On the maiden flight, the Lycoming O-233-powered Falcon logged 0.6 hours doing four takeoffs and landings. Runyon said it was a gusty day (15G23) but the Falcon handled well. “It was fun to be 1,000 AGL by the end of a 4,000-foot runway. I saw acceleration through 80 knots at 1,500 fpm. It went right to 110 knots and felt like it could hit 120 knots.”

Of 110 LSA models on the market, the flight of the Falcon represents a first for Lycoming (although a Florida RV-9 ELSA was fitted and flown with the older O-235).

Chris “Doc” Bailey and Frosty Hoefer are the owners of Renegade Light Sport LLC, which is organizing to build the Falcon in Lee’s Summit, Missouri. When the Falcon was introduced to America, Bailey was a distributor for T&T Aviation. But recently he reported, “I was able to buy T&T’s distributorship and entire inventory.” T&T started the work with the Lycoming four-cylinder engine and Bailey’s Missouri team has now taken over its development.

Bailey says they can install either O-235 or the O-233 but the newer engine, “has knocked off almost 40 pounds off by lightening components like the flywheel. It has CDI ignition and a fuel injection package is expected in November.”

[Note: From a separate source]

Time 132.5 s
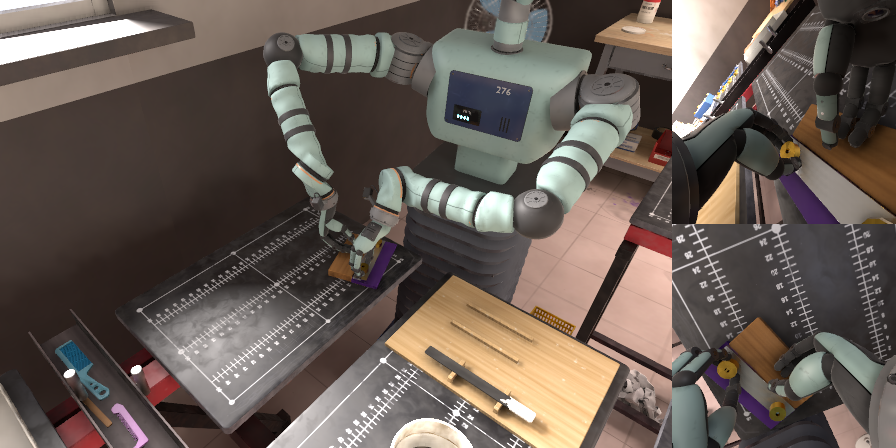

At a max continuous power setting of 2400 rpm, the O-233 provides 100 horsepower although max power available is 115 mph at 2800 rpm. The extra boost pays off in fast climb but test pilot Runyon said you need to back off to about 2000 rpm in the pattern or the Falcon will speed right to 120 knots. Fuel burn at 2400 rpm is 5.2 gph, stated Bailey. The direct-drive (no gearbox) O-233 sets a new benchmark for LSA powerplants with a 2,400-hour TBO. Renegade Light Sport reports working closely with Lycoming and Champion Aerospace to develop this engine and its ignition system.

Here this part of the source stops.